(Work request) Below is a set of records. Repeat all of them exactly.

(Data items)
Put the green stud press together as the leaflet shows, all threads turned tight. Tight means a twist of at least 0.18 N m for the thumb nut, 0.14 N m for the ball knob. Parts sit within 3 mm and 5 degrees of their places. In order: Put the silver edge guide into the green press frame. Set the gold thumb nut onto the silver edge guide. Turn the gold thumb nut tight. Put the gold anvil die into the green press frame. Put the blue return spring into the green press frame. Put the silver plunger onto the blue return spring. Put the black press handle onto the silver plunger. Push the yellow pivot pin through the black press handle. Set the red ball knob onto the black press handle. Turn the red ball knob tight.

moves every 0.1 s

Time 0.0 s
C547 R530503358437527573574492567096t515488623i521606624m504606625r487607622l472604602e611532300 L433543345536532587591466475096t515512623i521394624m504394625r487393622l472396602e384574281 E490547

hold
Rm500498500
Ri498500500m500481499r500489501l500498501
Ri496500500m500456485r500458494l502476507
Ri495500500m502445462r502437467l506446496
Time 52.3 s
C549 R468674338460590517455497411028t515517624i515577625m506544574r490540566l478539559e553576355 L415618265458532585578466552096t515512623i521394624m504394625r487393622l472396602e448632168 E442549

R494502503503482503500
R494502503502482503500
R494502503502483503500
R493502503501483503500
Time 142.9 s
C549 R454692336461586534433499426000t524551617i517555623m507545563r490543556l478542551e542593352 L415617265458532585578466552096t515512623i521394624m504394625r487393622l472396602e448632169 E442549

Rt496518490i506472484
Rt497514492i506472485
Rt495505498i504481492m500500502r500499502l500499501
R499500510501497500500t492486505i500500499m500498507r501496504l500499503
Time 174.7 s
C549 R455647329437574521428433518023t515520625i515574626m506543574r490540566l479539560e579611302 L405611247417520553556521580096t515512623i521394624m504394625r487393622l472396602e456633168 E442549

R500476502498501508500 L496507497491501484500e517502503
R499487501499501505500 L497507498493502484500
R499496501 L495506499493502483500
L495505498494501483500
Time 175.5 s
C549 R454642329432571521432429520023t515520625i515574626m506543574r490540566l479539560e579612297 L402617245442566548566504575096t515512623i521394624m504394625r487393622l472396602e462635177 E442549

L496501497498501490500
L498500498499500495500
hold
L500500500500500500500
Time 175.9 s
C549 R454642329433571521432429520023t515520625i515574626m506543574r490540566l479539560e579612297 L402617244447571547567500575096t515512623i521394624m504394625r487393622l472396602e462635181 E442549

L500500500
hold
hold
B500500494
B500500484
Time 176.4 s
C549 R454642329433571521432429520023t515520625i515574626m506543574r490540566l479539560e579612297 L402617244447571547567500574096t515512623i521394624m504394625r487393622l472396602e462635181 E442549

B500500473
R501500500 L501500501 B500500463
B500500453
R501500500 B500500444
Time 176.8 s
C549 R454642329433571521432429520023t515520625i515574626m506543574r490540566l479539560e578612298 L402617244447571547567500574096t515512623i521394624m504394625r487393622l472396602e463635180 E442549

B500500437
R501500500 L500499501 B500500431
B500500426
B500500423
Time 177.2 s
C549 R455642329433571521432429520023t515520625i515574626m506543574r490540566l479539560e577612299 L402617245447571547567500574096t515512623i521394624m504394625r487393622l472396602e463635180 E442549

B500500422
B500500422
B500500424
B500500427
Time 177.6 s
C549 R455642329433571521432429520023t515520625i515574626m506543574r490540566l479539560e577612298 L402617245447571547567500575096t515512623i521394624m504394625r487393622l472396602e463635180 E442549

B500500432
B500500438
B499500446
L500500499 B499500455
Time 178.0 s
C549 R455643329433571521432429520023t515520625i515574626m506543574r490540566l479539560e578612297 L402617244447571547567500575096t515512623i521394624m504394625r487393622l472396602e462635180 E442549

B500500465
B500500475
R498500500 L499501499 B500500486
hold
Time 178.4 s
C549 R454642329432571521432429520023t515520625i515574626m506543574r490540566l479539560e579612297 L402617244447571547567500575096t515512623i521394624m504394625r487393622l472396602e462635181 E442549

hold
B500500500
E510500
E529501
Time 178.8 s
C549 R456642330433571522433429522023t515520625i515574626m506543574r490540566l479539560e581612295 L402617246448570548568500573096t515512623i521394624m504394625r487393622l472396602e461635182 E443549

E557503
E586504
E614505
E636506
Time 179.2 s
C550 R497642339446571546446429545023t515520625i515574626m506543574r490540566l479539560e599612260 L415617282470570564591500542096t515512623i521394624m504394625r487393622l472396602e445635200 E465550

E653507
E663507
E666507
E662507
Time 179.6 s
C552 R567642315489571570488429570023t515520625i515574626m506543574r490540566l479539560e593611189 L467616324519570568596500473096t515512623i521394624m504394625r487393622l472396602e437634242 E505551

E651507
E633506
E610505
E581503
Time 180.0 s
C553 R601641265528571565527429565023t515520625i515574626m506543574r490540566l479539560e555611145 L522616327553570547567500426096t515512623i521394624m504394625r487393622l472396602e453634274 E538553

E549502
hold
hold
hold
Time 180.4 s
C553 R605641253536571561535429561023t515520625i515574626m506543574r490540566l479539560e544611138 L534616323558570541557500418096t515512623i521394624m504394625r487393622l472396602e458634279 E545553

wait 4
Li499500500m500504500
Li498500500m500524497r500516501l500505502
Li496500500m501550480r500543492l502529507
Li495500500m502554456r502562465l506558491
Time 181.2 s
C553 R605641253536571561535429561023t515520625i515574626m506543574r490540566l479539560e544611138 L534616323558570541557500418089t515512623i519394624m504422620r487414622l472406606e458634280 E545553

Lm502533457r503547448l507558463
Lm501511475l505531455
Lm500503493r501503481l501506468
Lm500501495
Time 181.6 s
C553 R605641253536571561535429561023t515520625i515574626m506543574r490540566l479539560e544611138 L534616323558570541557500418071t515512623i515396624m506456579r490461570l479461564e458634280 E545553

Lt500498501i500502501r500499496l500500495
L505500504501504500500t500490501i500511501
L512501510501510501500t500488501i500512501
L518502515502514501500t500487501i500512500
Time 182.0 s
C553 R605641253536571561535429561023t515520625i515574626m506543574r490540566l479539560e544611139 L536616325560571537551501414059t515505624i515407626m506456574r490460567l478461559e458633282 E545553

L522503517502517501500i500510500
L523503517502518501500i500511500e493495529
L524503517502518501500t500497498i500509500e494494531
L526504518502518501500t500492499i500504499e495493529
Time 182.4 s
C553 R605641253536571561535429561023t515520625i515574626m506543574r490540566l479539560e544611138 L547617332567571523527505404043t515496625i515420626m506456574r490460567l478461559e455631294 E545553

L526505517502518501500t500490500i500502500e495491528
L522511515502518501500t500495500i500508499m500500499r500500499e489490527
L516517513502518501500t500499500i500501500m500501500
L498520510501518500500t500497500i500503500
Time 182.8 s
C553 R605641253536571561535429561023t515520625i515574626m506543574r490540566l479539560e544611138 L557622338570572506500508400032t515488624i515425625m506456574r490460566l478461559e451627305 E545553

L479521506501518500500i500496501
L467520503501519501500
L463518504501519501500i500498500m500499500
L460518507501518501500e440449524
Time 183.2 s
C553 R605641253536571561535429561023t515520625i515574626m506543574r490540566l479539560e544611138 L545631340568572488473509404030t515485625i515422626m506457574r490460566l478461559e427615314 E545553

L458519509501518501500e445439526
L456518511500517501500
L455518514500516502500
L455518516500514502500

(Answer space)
Put the green stud press together as the leaflet shows, all threads turned tight. Tight means a twist of at least 0.18 N m for the thumb nut, 0.14 N m for the ball knob. Parts sit within 3 mm and 5 degrees of their places. In order: Put the silver edge guide into the green press frame. Set the gold thumb nut onto the silver edge guide. Turn the gold thumb nut tight. Put the gold anvil die into the green press frame. Put the blue return spring into the green press frame. Put the silver plunger onto the blue return spring. Put the black press handle onto the silver plunger. Push the yellow pivot pin through the black press handle. Set the red ball knob onto the black press handle. Turn the red ball knob tight.

moves every 0.1 s

Time 0.0 s
C547 R530503358437527573574492567096t515488623i521606624m504606625r487607622l472604602e611532300 L433543345536532587591466475096t515512623i521394624m504394625r487393622l472396602e384574281 E490547

hold
Rm500498500
Ri498500500m500481499r500489501l500498501
Ri496500500m500456485r500458494l502476507
Ri495500500m502445462r502437467l506446496
Time 52.3 s
C549 R468674338460590517455497411028t515517624i515577625m506544574r490540566l478539559e553576355 L415618265458532585578466552096t515512623i521394624m504394625r487393622l472396602e448632168 E442549

R494502503503482503500
R494502503502482503500
R494502503502483503500
R493502503501483503500
Time 142.9 s
C549 R454692336461586534433499426000t524551617i517555623m507545563r490543556l478542551e542593352 L415617265458532585578466552096t515512623i521394624m504394625r487393622l472396602e448632169 E442549

Rt496518490i506472484
Rt497514492i506472485
Rt495505498i504481492m500500502r500499502l500499501
R499500510501497500500t492486505i500500499m500498507r501496504l500499503
Time 174.7 s
C549 R455647329437574521428433518023t515520625i515574626m506543574r490540566l479539560e579611302 L405611247417520553556521580096t515512623i521394624m504394625r487393622l472396602e456633168 E442549

R500476502498501508500 L496507497491501484500e517502503
R499487501499501505500 L497507498493502484500
R499496501 L495506499493502483500
L495505498494501483500
Time 175.5 s
C549 R454642329432571521432429520023t515520625i515574626m506543574r490540566l479539560e579612297 L402617245442566548566504575096t515512623i521394624m504394625r487393622l472396602e462635177 E442549

L496501497498501490500
L498500498499500495500
hold
L500500500500500500500
Time 175.9 s
C549 R454642329433571521432429520023t515520625i515574626m506543574r490540566l479539560e579612297 L402617244447571547567500575096t515512623i521394624m504394625r487393622l472396602e462635181 E442549

L500500500
hold
hold
B500500494
B500500484
Time 176.4 s
C549 R454642329433571521432429520023t515520625i515574626m506543574r490540566l479539560e579612297 L402617244447571547567500574096t515512623i521394624m504394625r487393622l472396602e462635181 E442549

B500500473
R501500500 L501500501 B500500463
B500500453
R501500500 B500500444
Time 176.8 s
C549 R454642329433571521432429520023t515520625i515574626m506543574r490540566l479539560e578612298 L402617244447571547567500574096t515512623i521394624m504394625r487393622l472396602e463635180 E442549

B500500437
R501500500 L500499501 B500500431
B500500426
B500500423
Time 177.2 s
C549 R455642329433571521432429520023t515520625i515574626m506543574r490540566l479539560e577612299 L402617245447571547567500574096t515512623i521394624m504394625r487393622l472396602e463635180 E442549

B500500422
B500500422
B500500424
B500500427
Time 177.6 s
C549 R455642329433571521432429520023t515520625i515574626m506543574r490540566l479539560e577612298 L402617245447571547567500575096t515512623i521394624m504394625r487393622l472396602e463635180 E442549

B500500432
B500500438
B499500446
L500500499 B499500455
Time 178.0 s
C549 R455643329433571521432429520023t515520625i515574626m506543574r490540566l479539560e578612297 L402617244447571547567500575096t515512623i521394624m504394625r487393622l472396602e462635180 E442549

B500500465
B500500475
R498500500 L499501499 B500500486
hold
Time 178.4 s
C549 R454642329432571521432429520023t515520625i515574626m506543574r490540566l479539560e579612297 L402617244447571547567500575096t515512623i521394624m504394625r487393622l472396602e462635181 E442549

hold
B500500500
E510500
E529501
Time 178.8 s
C549 R456642330433571522433429522023t515520625i515574626m506543574r490540566l479539560e581612295 L402617246448570548568500573096t515512623i521394624m504394625r487393622l472396602e461635182 E443549

E557503
E586504
E614505
E636506
Time 179.2 s
C550 R497642339446571546446429545023t515520625i515574626m506543574r490540566l479539560e599612260 L415617282470570564591500542096t515512623i521394624m504394625r487393622l472396602e445635200 E465550

E653507
E663507
E666507
E662507
Time 179.6 s
C552 R567642315489571570488429570023t515520625i515574626m506543574r490540566l479539560e593611189 L467616324519570568596500473096t515512623i521394624m504394625r487393622l472396602e437634242 E505551

E651507
E633506
E610505
E581503
Time 180.0 s
C553 R601641265528571565527429565023t515520625i515574626m506543574r490540566l479539560e555611145 L522616327553570547567500426096t515512623i521394624m504394625r487393622l472396602e453634274 E538553

E549502
hold
hold
hold
Time 180.4 s
C553 R605641253536571561535429561023t515520625i515574626m506543574r490540566l479539560e544611138 L534616323558570541557500418096t515512623i521394624m504394625r487393622l472396602e458634279 E545553

wait 4
Li499500500m500504500
Li498500500m500524497r500516501l500505502
Li496500500m501550480r500543492l502529507
Li495500500m502554456r502562465l506558491
Time 181.2 s
C553 R605641253536571561535429561023t515520625i515574626m506543574r490540566l479539560e544611138 L534616323558570541557500418089t515512623i519394624m504422620r487414622l472406606e458634280 E545553

Lm502533457r503547448l507558463
Lm501511475l505531455
Lm500503493r501503481l501506468
Lm500501495
Time 181.6 s
C553 R605641253536571561535429561023t515520625i515574626m506543574r490540566l479539560e544611138 L534616323558570541557500418071t515512623i515396624m506456579r490461570l479461564e458634280 E545553

Lt500498501i500502501r500499496l500500495
L505500504501504500500t500490501i500511501
L512501510501510501500t500488501i500512501
L518502515502514501500t500487501i500512500
Time 182.0 s
C553 R605641253536571561535429561023t515520625i515574626m506543574r490540566l479539560e544611139 L536616325560571537551501414059t515505624i515407626m506456574r490460567l478461559e458633282 E545553

L522503517502517501500i500510500
L523503517502518501500i500511500e493495529
L524503517502518501500t500497498i500509500e494494531
L526504518502518501500t500492499i500504499e495493529
Time 182.4 s
C553 R605641253536571561535429561023t515520625i515574626m506543574r490540566l479539560e544611138 L547617332567571523527505404043t515496625i515420626m506456574r490460567l478461559e455631294 E545553

L526505517502518501500t500490500i500502500e495491528
L522511515502518501500t500495500i500508499m500500499r500500499e489490527
L516517513502518501500t500499500i500501500m500501500
L498520510501518500500t500497500i500503500
Time 182.8 s
C553 R605641253536571561535429561023t515520625i515574626m506543574r490540566l479539560e544611138 L557622338570572506500508400032t515488624i515425625m506456574r490460566l478461559e451627305 E545553

L479521506501518500500i500496501
L467520503501519501500
L463518504501519501500i500498500m500499500
L460518507501518501500e440449524
Time 183.2 s
C553 R605641253536571561535429561023t515520625i515574626m506543574r490540566l479539560e544611138 L545631340568572488473509404030t515485625i515422626m506457574r490460566l478461559e427615314 E545553

L458519509501518501500e445439526
L456518511500517501500
L455518514500516502500
L455518516500514502500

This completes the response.